Southern Gal December 14, 2009 at 2:43 pm

This is beautiful. Thank you.

Melissa December 14, 2009 at 3:53 pm

oh, friend. so true and so much how i work as well. i reread that line over and over…”In a desperate effort to infuse meaning and sacredness, I try to respond and forget to receive.” we are so in need of Him to even direct us in how to seek Him. it’s so funny how we try to conger up enough holiness and sacredness to bring to Him, when all He wants is us to just come. Alone, without gifts, without offerings…in our mess and busyness and strife…just to come with meek souls and open hearts.

Shelly @ Life on the Wild Side December 14, 2009 at 3:57 pm

I needed this too. Thank you.

And I just have to agree with Michelle–you are a fantastic writer. I love your style and learn so much from reading your posts. Great job!
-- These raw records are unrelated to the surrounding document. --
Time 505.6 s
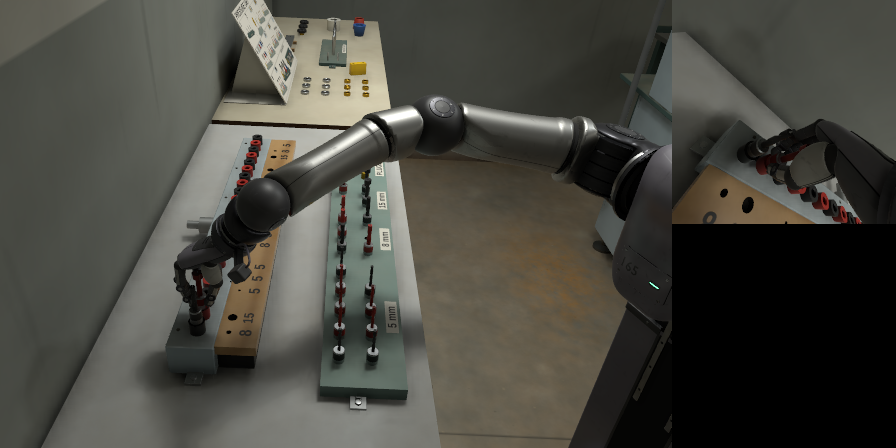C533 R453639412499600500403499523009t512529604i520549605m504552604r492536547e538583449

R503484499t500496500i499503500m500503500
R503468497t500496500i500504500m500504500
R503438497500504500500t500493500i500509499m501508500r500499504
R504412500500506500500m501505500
Kim December 14, 2009 at 6:39 pm

I was feeling completely defeated yesterday when I looked around at everything I had not finished this weekend. The paragraph from your post “Where meek souls will receive Him still, the dear Christ enters in. Then it becomes His working, not mine. Then I can listen with His ears to the needs around me. Then I am aware of His heart towards those in need rather than my own sense of helplessness.” really struck a cord with me. Feeling like I can’t do enough for those around me and being reminded that my Lord and Savior will guide me if I will just stop and let him lead. Thanks!
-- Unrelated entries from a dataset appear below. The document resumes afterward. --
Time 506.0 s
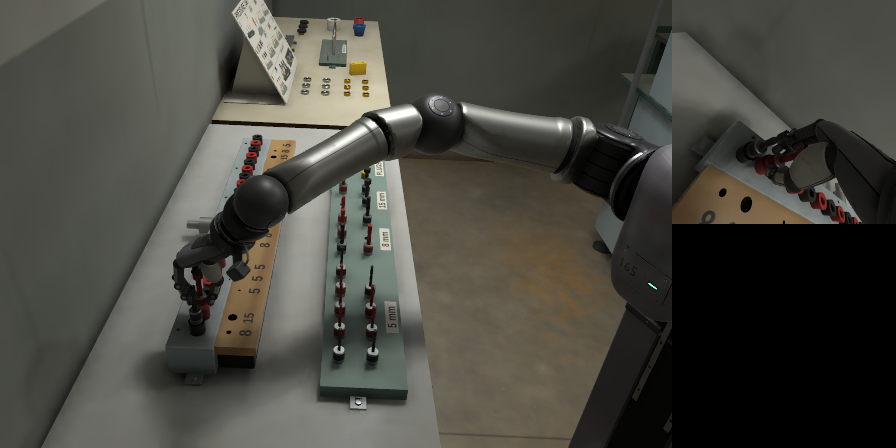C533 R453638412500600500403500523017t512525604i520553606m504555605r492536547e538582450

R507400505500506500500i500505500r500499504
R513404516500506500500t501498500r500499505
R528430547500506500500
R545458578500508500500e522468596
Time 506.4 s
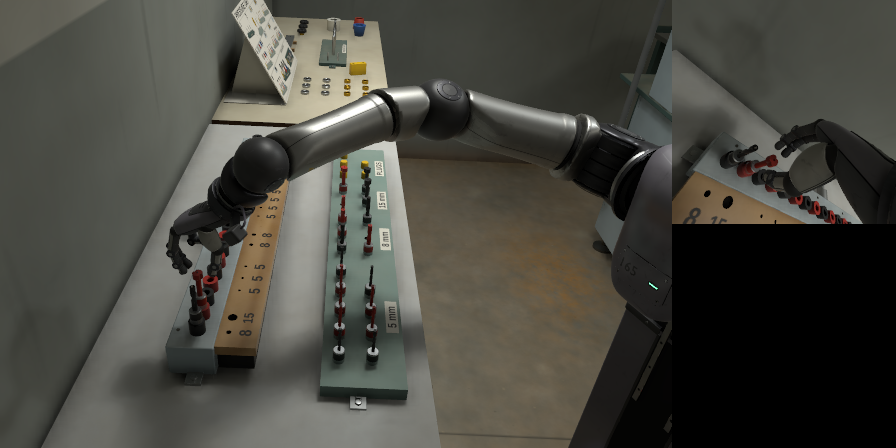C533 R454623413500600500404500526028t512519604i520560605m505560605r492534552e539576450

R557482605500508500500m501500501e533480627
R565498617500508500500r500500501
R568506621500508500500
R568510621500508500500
Jo@Mylestones December 14, 2009 at 7:14 pm

I read this just before the bustle of the day broke out, and it was just what I needed. Thank you Emily!

Heather Metcalf December 14, 2009 at 9:59 pm

receive. your words always resonate. reminds me of a christmas season sermon of many years ago that still resonates: we are so busy putting decorations up, making it beautiful, while all the while he was laying aside the vestments of heaven, concealing His glory, becoming human, becoming lowly…the glory remains, but why are we looking for it in a box?
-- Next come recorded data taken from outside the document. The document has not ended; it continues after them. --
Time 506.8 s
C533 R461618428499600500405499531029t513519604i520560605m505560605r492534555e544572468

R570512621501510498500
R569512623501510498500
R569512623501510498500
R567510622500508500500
The Scooper December 15, 2009 at 7:34 am

Oh Emily this is one of the best things you’ve ever written. Maybe I think that because it’s everything I feel right now, more acutely this year than ever. In my effort to be intentional and make meaning of it all (and try and make those around me fall in line too), I’ve realized it’s all just a whole lot of well-intentioned striving. Instead of quietly listening and being moved by the Spirit, I try to manufacture good deeds and create hearts of service in my kids. I could talk forever on this but thank you for writing so succintly and perfectly on my behalf….as always, I find such kinship in your thoughts and it makes me feel slightly less cuckoo.

Ann Voskamp December 15, 2009 at 7:34 am

Oh.
This.
Yes…

Thank you, Emily….

I cup my hands today to receive….

Jane Anne December 15, 2009 at 10:57 am

You cannot know how much your words blessed me today. I offer a simple, heart-felt “Thank You”. I needed these words.

I linked to your post and quoted you here: http://gravityofmotion.blogspot.com/2009/12/christmas-crazy.html

laura December 15, 2009 at 1:20 pm

Thank you for this gentle reminder.

Isn’t is funny, how even simplifying can become a competition? Not even with others, but within myself…I feel disappointed if my image of the thing is shattered–if we don’t achieve what I desire.

But, yes. This.

I’m opening my heart to receive this Christmas.

With wide-eyed wonder.

Christen Freeman December 16, 2009 at 11:42 am

I found your post through Holy Experience. This is just beautiful. Thanks for sharing.

Brenda December 16, 2009 at 4:09 pm

Thank you for blessing us this day!

Tracey December 20, 2009 at 8:22 pm

I can certainly relate to “my find-the-kids-socks-without-blowing-my-top Jesus,” sure wish I couldn’t, but I can. Thank you Emily!